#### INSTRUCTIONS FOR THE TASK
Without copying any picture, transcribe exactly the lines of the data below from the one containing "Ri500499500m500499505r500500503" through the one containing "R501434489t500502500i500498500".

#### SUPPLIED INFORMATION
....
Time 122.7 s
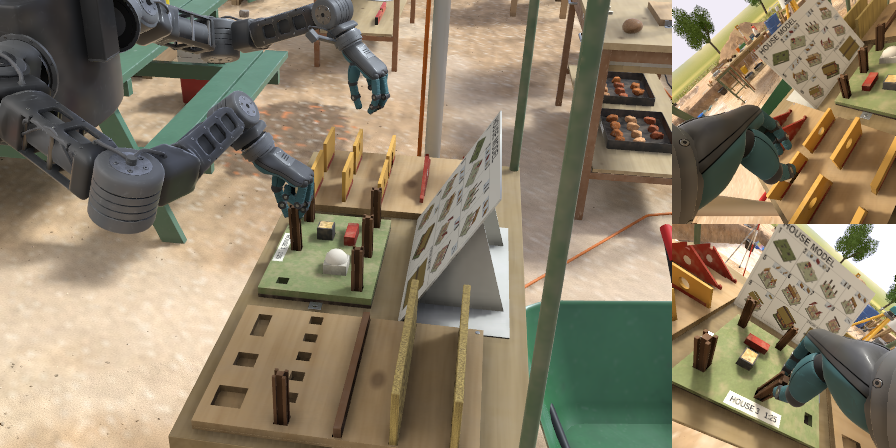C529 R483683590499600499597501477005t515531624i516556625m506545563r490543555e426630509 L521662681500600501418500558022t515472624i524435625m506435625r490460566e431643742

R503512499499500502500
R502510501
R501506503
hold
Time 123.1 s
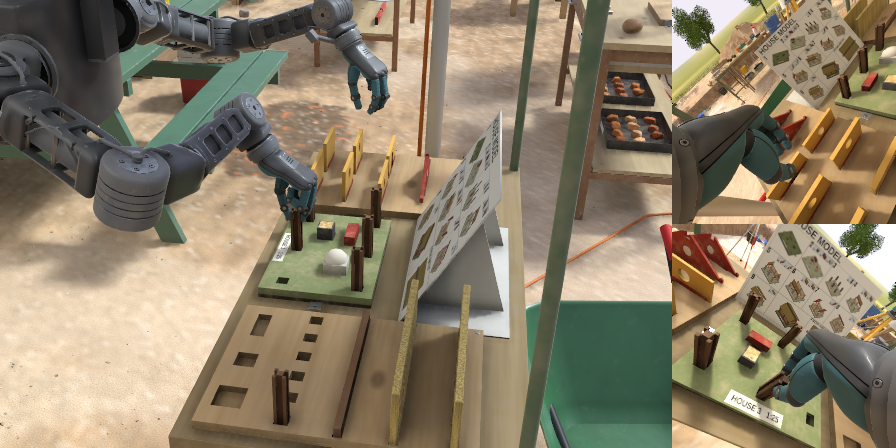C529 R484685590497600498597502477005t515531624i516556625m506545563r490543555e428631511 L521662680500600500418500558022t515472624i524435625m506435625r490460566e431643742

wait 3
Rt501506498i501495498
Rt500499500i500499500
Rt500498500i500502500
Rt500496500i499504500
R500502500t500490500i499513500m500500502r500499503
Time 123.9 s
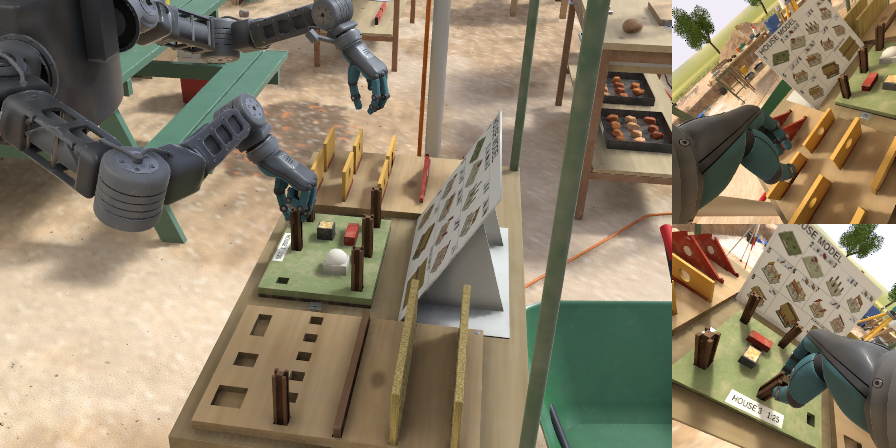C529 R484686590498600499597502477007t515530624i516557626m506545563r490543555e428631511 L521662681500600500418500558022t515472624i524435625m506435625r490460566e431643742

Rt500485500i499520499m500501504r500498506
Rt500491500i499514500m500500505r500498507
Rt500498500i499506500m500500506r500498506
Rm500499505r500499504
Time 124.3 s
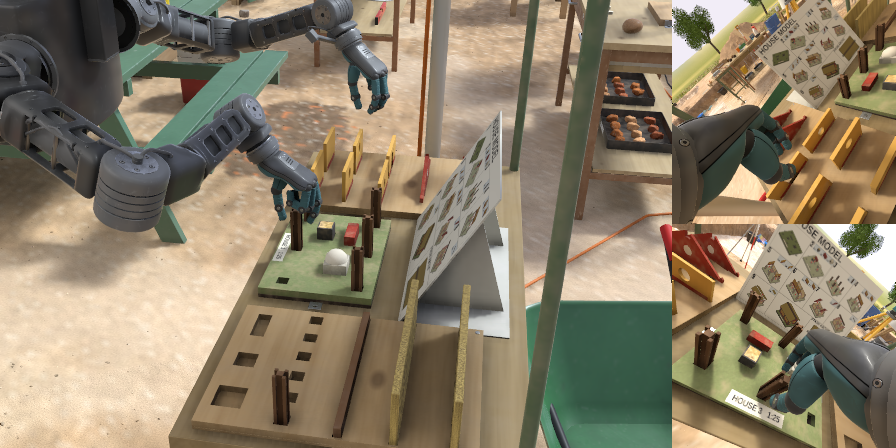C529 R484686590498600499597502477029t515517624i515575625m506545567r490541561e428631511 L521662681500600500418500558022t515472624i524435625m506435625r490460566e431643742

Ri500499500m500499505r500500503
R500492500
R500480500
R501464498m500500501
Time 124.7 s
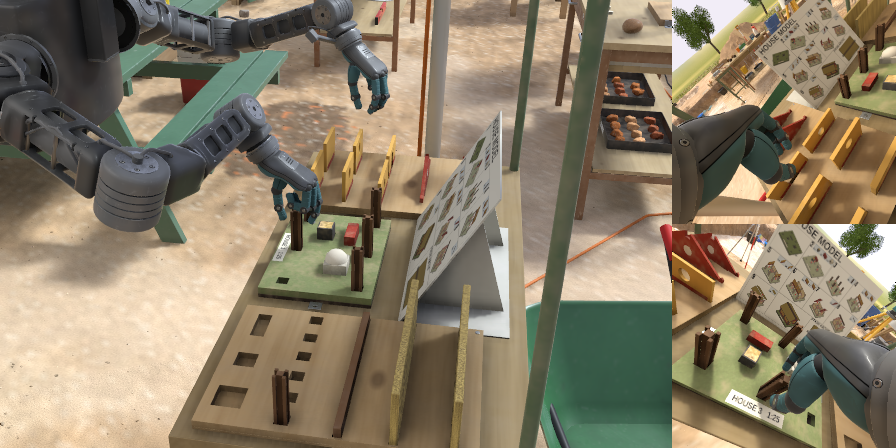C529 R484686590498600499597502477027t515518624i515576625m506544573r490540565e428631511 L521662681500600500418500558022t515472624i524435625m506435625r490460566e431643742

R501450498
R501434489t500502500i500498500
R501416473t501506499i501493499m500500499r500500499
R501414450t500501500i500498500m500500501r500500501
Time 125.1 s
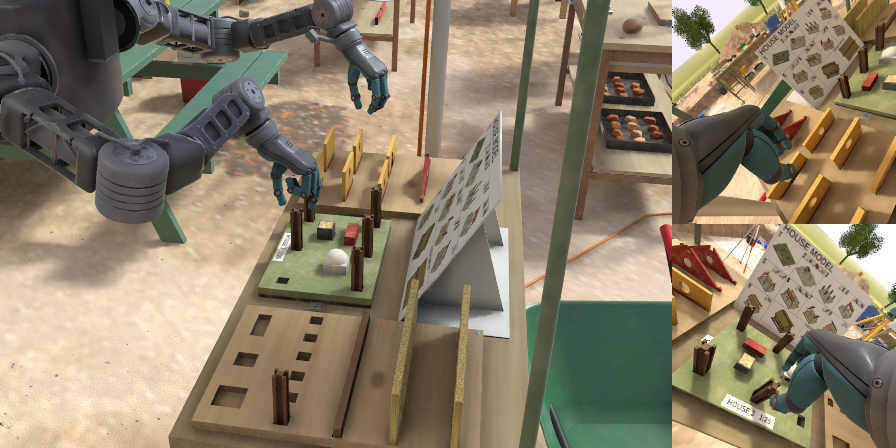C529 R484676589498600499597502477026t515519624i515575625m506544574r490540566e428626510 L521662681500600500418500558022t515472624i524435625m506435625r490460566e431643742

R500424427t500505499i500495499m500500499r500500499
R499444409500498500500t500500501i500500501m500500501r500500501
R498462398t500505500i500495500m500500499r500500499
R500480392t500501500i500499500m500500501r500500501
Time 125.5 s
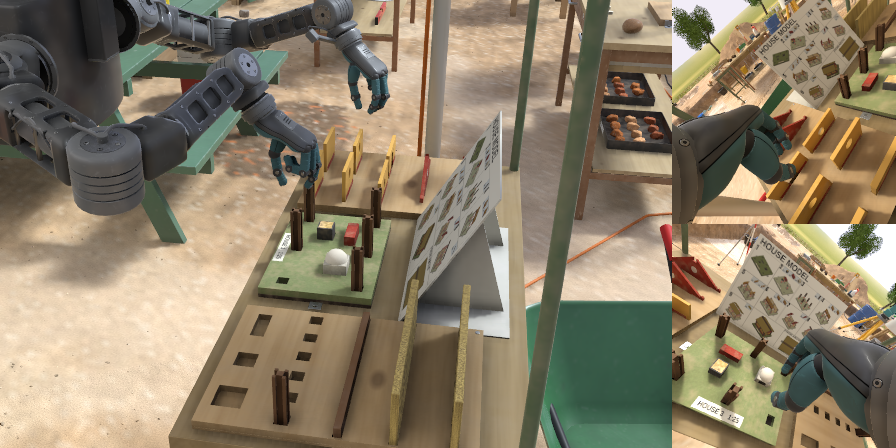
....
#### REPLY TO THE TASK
Ri500499500m500499505r500500503
R500492500
R500480500
R501464498m500500501
Time 124.7 s
C529 R484686590498600499597502477027t515518624i515576625m506544573r490540565e428631511 L521662681500600500418500558022t515472624i524435625m506435625r490460566e431643742

R501450498
R501434489t500502500i500498500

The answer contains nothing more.